Table 1 Overview of number of participants taking part in each condition before and after discarding relevant datasets.

Condition 1 (VR)

Apparatus

Inside the VR

The visual stimuli were presented in a virtual surrounding, built with the Unity 3.0 engine, via a head-mounted display i.e., HTC Vive. The responses were tracked with a HTC Vive controller. The acoustic stimuli were presented via headphones. The volume was adjusted by the participants to a comfortable level. The tutorial, as well as the main experiment, took place within the VR environment.

Outside the VR

After the main experiment, a completion task, a free recall, and a stimulus value rating were performed on a computer screen (23″, ~ 1 m distance to the participant) using a standard computer mouse. The tones were presented via two loudspeakers (HD 201, Sennheiser, Germany) one on each side of the screen. The volume of the acoustic stimuli was adjusted by the participants to a comfortable level during the before mentioned post-tests.

Stimuli

The visual stimuli in the VR consisted of four different landscapes (ocean, desert, ice, and forest). The participants were teleported into a landscape and were able to get a 360° view of the landscape. The landscapes were designed with the Unity engine. So, it was a fully immersive experience and not just a 360° image of the landscapes. The acoustic stimuli consisted of four complex instrumental tones, with a duration of 1000 ms each. Each sound was paired with a symbol (e.g. the piano sound was resembled as a star). By matching each sound with a specific symbol, the participants could match the played sound with the respective symbol within the experiment (see Fig. 1).

Figure 1
figure 1

Timeline of a trial within the VR experiment (from upper left to the upper right). The participants were teleported to a virtual landscape where they had 3000 ms time for exploration. Afterwards, a white circle with a cross in the middle appeared in front of them, symbolizing the option to start a trial. The participants could autonomously start by pointing at the circle with the beam of their controller. Next, a sound was played for 1000 ms and four symbols occurred. The sound-symbol combinations were previously learned in the tutorial. Importantly, during the sound was played, participants could not respond. After the sound had ended, participants could choose one of the four symbols within 10,000 ms. After selecting the corresponding symbol, there was a transition from the acoustic to visual trial within 1000 ms during which the color of the current surrounding was desaturated. Afterwards, the visual trial started in the same way as the acoustic trial. Again, the participants could autonomously start the visual trial by pointing at the circle with the beam of their controller. Upon start, four visual stimuli symbolizing four landscapes appeared. Then the target circle in the middle changed from white to the dominant color of one of the four predefined landscapes within 1000 ms. During the color changing process, the participants could not give an answer. Next, participants had to select the icon representing the color of the target (i.e., if the target turned green, participants were expected to select the forest icon within 10,000 ms). After selecting a landscape icon, the participants were teleported to the next correct landscape, independent of their choice (i.e., if the participant chose the ocean landscape although the target was green, still the forest landscape was presented).

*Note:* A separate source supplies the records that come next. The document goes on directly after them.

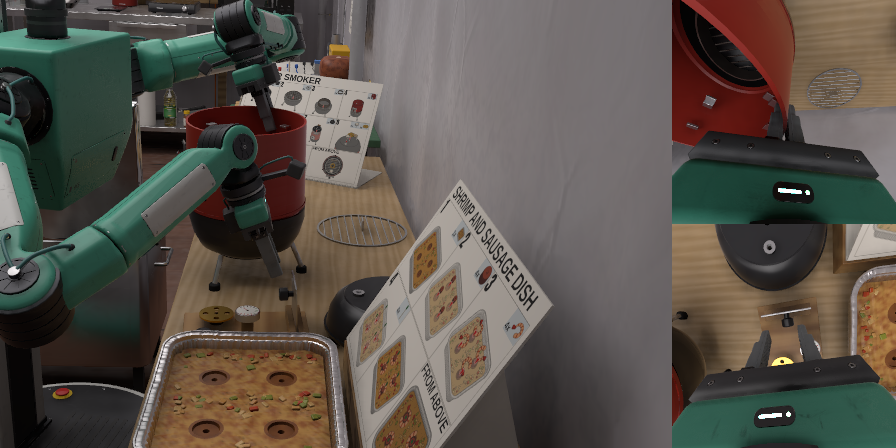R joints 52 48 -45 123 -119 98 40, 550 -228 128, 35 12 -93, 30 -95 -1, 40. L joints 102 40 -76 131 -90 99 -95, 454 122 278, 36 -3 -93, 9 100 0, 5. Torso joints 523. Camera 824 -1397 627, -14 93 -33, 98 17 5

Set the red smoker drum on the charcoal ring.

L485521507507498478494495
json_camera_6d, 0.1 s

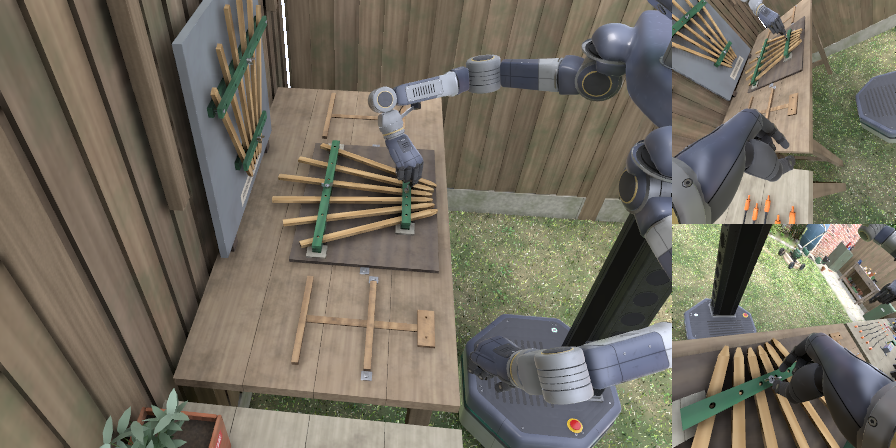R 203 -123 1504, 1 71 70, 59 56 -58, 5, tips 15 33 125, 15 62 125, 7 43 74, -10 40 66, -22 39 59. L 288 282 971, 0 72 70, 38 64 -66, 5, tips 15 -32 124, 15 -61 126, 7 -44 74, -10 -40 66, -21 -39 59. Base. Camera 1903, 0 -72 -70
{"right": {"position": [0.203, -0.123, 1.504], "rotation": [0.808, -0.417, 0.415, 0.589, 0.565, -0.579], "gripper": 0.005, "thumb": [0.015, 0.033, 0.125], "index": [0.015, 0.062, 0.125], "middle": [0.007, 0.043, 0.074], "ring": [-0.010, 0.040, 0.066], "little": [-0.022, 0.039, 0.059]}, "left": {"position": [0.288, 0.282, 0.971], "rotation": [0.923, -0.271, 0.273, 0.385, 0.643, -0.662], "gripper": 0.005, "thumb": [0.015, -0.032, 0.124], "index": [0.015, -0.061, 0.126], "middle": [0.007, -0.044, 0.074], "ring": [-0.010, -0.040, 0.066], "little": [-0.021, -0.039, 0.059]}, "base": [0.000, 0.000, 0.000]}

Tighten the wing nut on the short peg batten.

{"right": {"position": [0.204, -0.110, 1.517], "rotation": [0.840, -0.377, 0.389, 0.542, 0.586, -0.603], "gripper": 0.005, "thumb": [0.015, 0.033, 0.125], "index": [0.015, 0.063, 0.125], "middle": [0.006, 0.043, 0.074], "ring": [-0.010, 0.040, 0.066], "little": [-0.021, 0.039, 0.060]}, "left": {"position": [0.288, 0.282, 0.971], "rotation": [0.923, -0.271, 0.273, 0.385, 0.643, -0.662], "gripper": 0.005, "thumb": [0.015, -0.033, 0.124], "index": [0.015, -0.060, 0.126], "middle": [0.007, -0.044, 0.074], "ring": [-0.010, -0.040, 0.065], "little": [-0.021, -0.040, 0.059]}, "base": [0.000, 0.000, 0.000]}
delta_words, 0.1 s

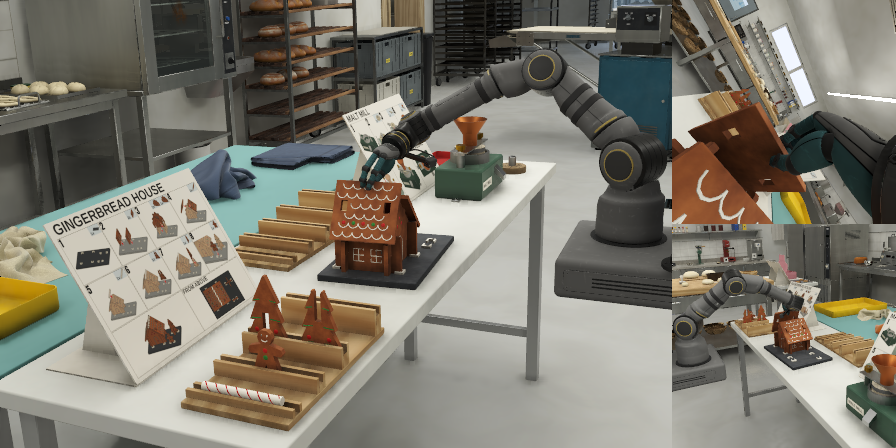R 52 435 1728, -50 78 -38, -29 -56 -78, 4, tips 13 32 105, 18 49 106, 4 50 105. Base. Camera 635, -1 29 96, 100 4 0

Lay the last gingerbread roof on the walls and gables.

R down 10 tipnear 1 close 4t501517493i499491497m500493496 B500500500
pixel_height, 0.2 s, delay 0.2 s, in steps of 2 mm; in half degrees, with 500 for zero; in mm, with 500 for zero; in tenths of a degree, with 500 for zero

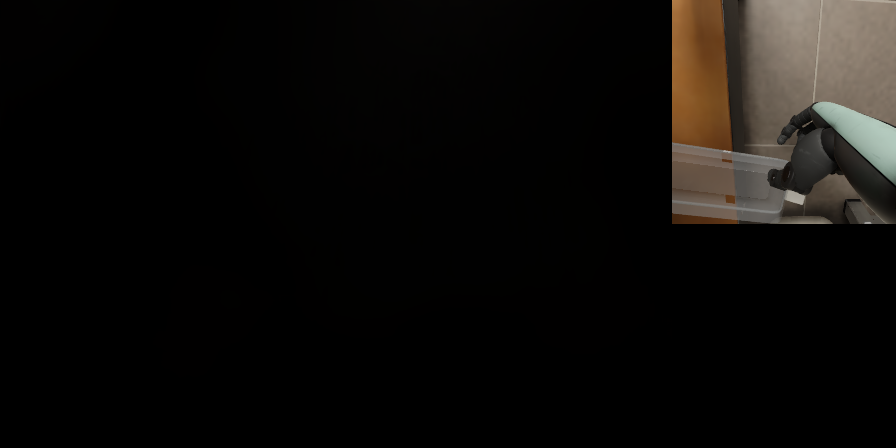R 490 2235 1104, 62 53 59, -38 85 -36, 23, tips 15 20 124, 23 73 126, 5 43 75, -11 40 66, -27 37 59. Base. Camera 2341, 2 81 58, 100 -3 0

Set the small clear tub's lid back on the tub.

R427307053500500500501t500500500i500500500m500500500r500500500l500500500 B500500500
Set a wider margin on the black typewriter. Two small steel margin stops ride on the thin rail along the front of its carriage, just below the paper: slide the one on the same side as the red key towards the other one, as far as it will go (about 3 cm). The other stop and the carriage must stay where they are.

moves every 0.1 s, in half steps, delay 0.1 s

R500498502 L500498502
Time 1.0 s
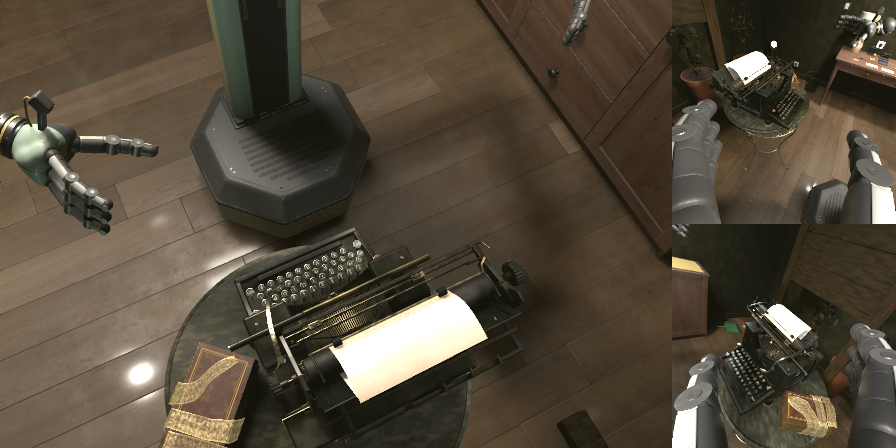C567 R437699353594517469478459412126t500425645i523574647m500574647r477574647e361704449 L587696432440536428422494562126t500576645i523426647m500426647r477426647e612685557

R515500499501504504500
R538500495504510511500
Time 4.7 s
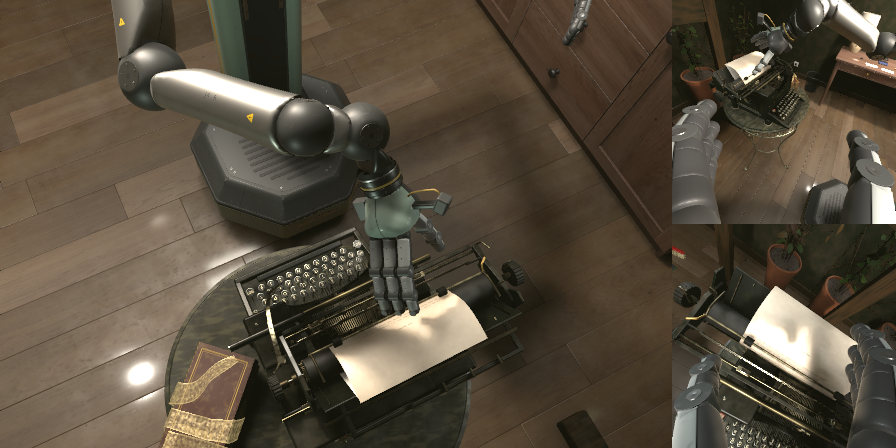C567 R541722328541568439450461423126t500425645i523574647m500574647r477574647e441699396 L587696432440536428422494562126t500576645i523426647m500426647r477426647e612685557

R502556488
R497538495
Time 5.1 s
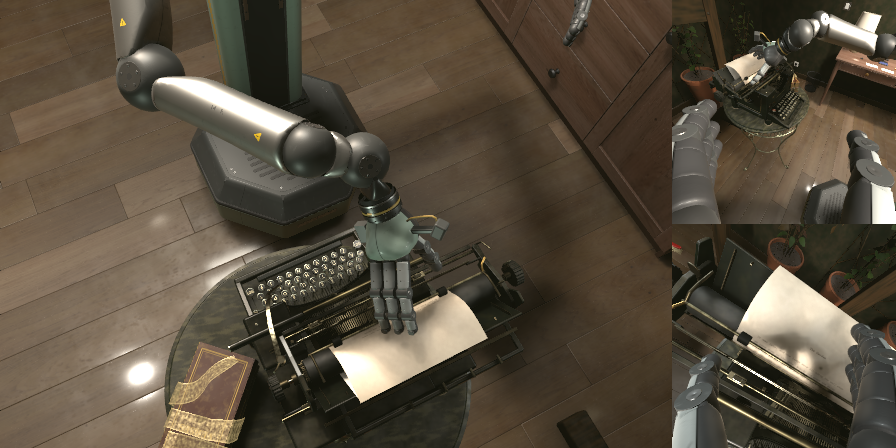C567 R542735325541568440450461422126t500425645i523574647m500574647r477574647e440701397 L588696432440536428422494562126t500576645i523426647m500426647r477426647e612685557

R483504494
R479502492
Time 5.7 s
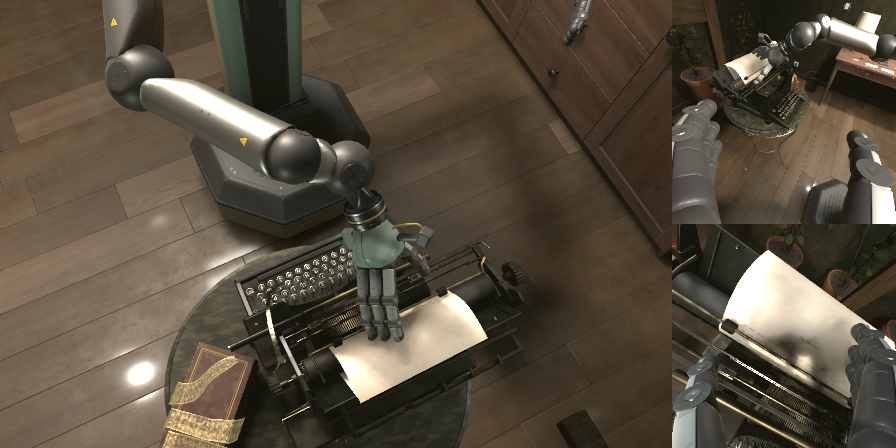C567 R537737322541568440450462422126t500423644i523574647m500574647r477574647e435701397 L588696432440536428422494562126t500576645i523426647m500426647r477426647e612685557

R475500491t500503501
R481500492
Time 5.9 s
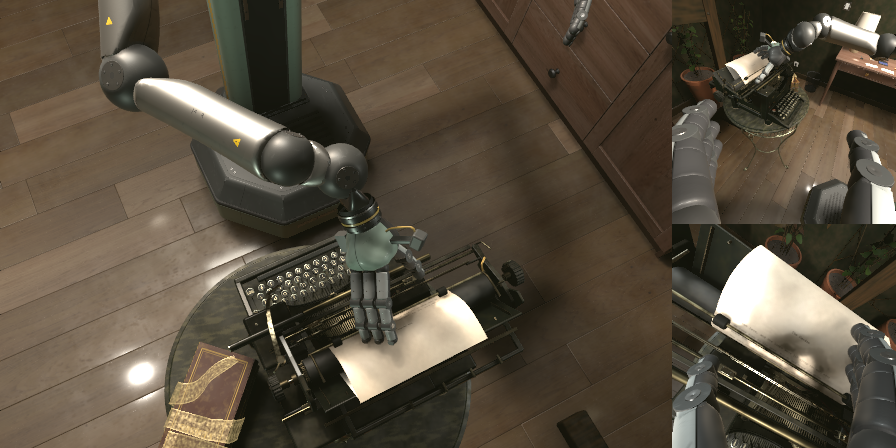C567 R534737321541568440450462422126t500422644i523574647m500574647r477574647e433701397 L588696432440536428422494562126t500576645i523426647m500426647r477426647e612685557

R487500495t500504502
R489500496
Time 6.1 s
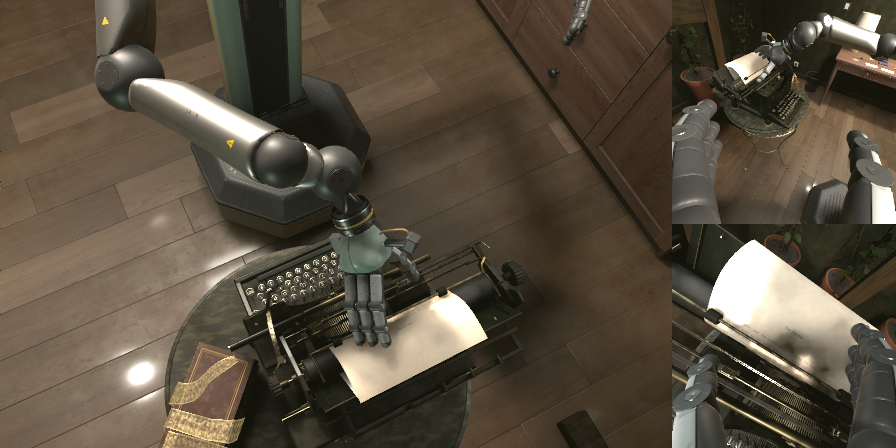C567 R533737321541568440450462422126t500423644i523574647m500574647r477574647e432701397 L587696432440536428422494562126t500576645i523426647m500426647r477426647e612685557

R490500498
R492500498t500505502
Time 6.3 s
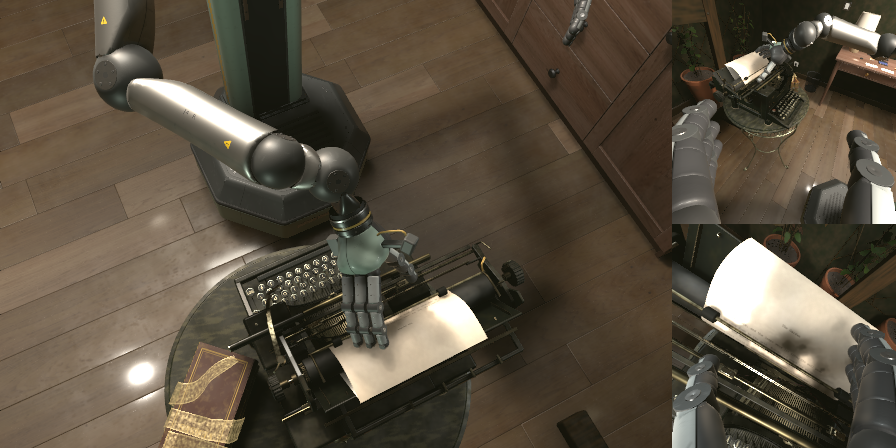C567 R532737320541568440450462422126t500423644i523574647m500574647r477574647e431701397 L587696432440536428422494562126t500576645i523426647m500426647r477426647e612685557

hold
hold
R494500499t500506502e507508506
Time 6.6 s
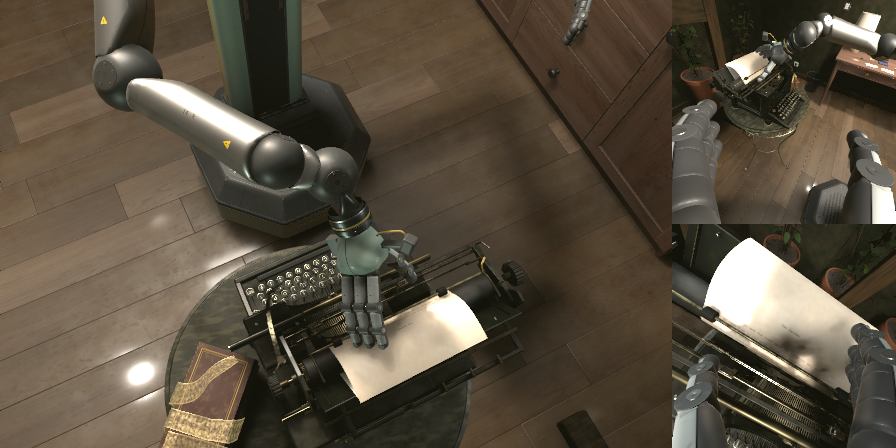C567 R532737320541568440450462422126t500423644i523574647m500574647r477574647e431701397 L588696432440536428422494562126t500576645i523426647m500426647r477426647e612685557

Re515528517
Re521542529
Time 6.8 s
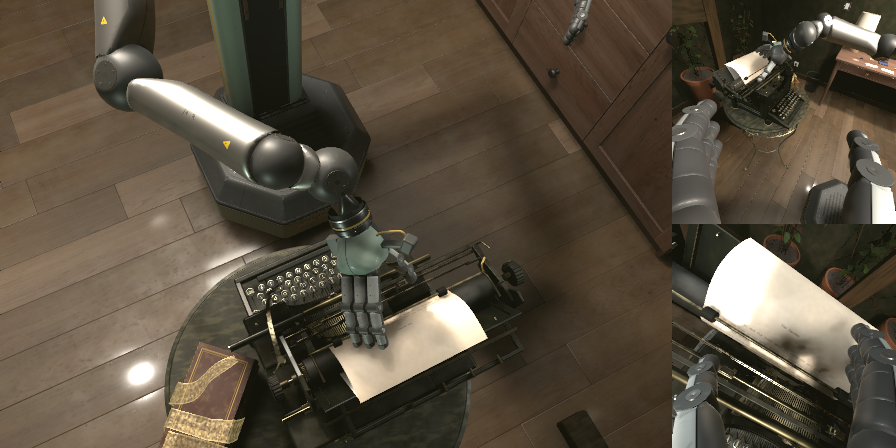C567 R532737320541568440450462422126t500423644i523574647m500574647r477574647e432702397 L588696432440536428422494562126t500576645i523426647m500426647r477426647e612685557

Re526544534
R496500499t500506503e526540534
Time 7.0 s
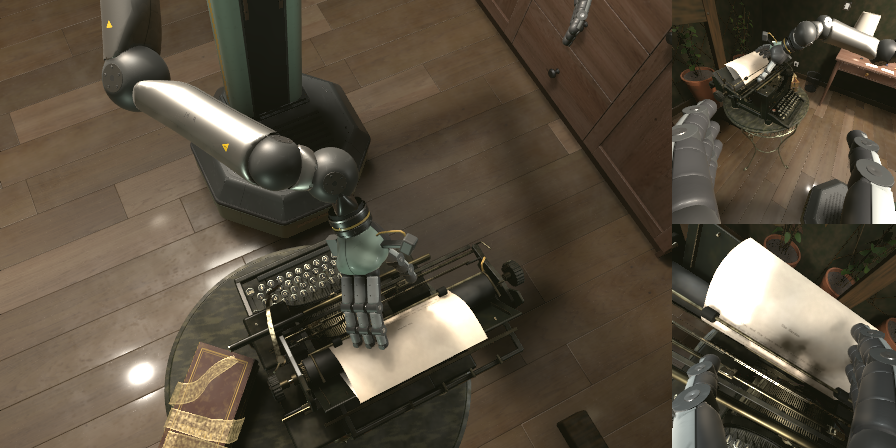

Experimental design and procedure

Before entering the main experiment, each participant was introduced to the stimuli and the task instructions for the main experiment during a tutorial. First, the participants had to learn the correct combination of tones and their corresponding symbol in a familiarization task. For the visual trials, the participants learned to match a color with one of the four landscape icons within a familiarization task. Each color was chosen in accordance to the dominant color of the corresponding landscape (desert = yellow). The tutorial ended when less than 2 errors over the last 10 trials were generated by the participants for each trial type. In the main experiment the participants were instructed to answer as fast and precise as possible in each visual and acoustic trial. The VR condition consisted of 260 teleports which is the equivalent of 520 (50% acoustic and 50% visual) trials. To avoid motion sickness, the participants were teleported slowly into the next scenery. The participants were offered several breaks during the VR experiment.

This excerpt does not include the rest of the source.